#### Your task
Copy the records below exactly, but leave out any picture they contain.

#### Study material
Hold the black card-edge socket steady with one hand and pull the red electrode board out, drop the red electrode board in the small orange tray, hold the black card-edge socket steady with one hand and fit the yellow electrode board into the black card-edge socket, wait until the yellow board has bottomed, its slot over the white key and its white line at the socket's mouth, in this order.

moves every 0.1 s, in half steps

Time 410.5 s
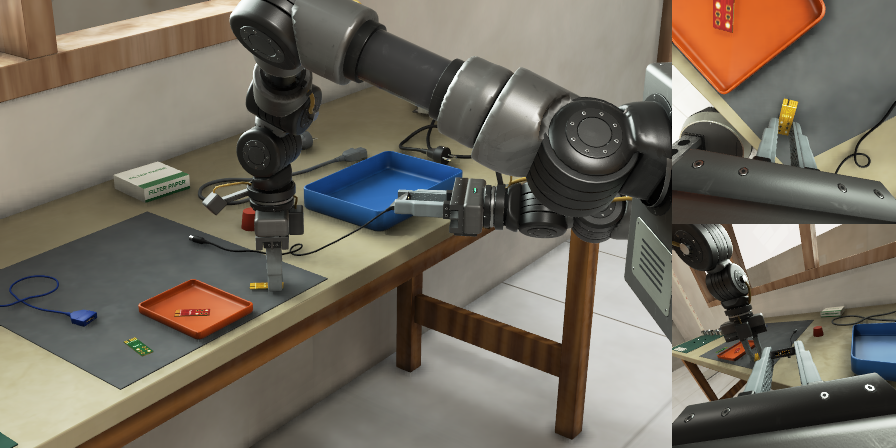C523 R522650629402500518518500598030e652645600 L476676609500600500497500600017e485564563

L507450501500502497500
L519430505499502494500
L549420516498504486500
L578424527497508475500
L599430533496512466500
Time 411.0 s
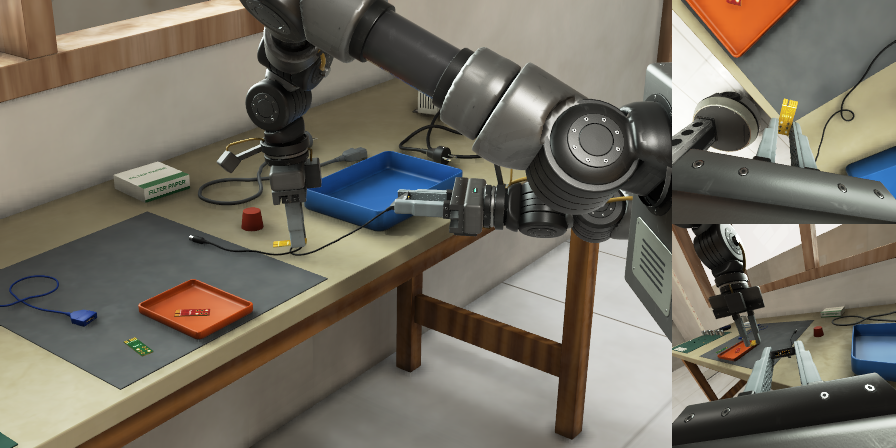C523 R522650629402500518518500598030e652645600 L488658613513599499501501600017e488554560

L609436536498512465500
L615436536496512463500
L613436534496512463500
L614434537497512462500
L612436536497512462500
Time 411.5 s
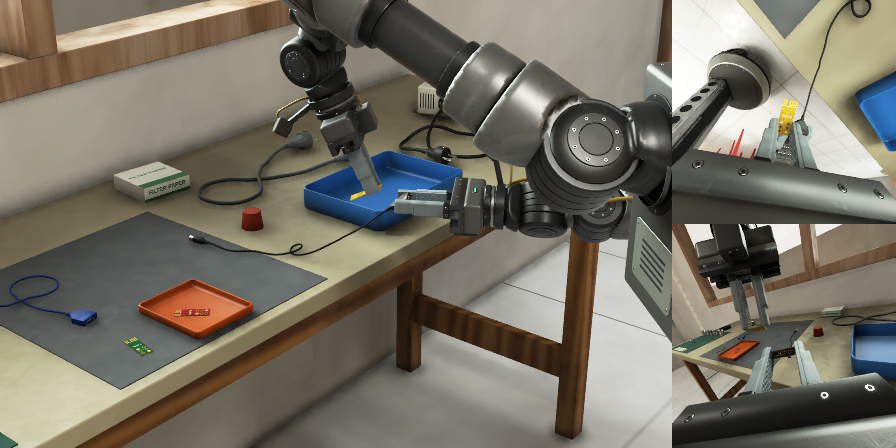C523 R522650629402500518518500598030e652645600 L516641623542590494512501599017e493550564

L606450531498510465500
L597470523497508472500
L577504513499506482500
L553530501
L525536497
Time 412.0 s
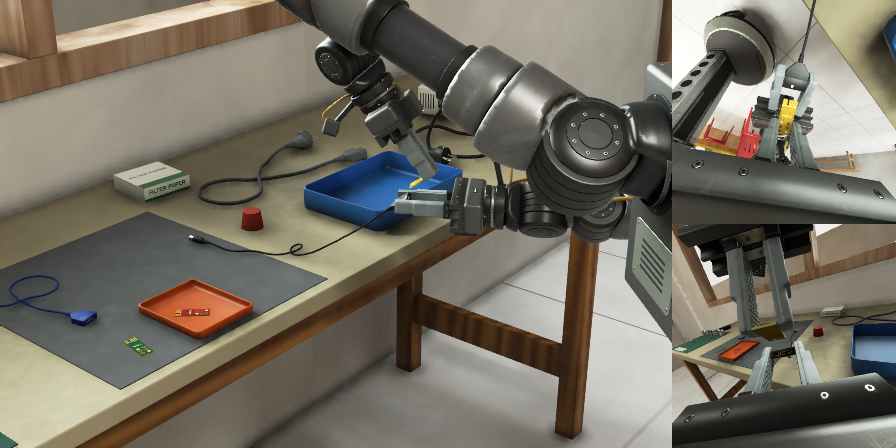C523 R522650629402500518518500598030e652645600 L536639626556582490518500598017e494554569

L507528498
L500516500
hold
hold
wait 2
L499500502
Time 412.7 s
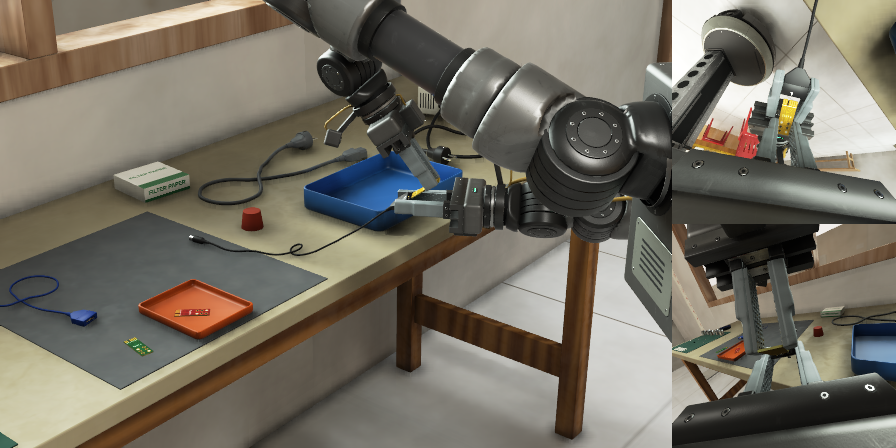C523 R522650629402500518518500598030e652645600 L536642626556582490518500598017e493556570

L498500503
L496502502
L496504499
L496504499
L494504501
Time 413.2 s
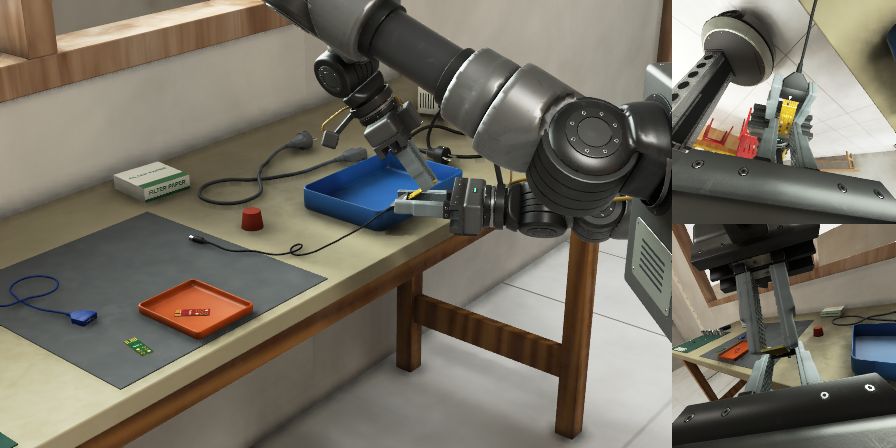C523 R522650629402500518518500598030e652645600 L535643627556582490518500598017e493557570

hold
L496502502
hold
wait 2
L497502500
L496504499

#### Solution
Hold the black card-edge socket steady with one hand and pull the red electrode board out, drop the red electrode board in the small orange tray, hold the black card-edge socket steady with one hand and fit the yellow electrode board into the black card-edge socket, wait until the yellow board has bottomed, its slot over the white key and its white line at the socket's mouth, in this order.

moves every 0.1 s, in half steps

Time 410.5 s
C523 R522650629402500518518500598030e652645600 L476676609500600500497500600017e485564563

L507450501500502497500
L519430505499502494500
L549420516498504486500
L578424527497508475500
L599430533496512466500
Time 411.0 s
C523 R522650629402500518518500598030e652645600 L488658613513599499501501600017e488554560

L609436536498512465500
L615436536496512463500
L613436534496512463500
L614434537497512462500
L612436536497512462500
Time 411.5 s
C523 R522650629402500518518500598030e652645600 L516641623542590494512501599017e493550564

L606450531498510465500
L597470523497508472500
L577504513499506482500
L553530501
L525536497
Time 412.0 s
C523 R522650629402500518518500598030e652645600 L536639626556582490518500598017e494554569

L507528498
L500516500
hold
hold
wait 2
L499500502
Time 412.7 s
C523 R522650629402500518518500598030e652645600 L536642626556582490518500598017e493556570

L498500503
L496502502
L496504499
L496504499
L494504501
Time 413.2 s
C523 R522650629402500518518500598030e652645600 L535643627556582490518500598017e493557570

hold
L496502502
hold
wait 2
L497502500
L496504499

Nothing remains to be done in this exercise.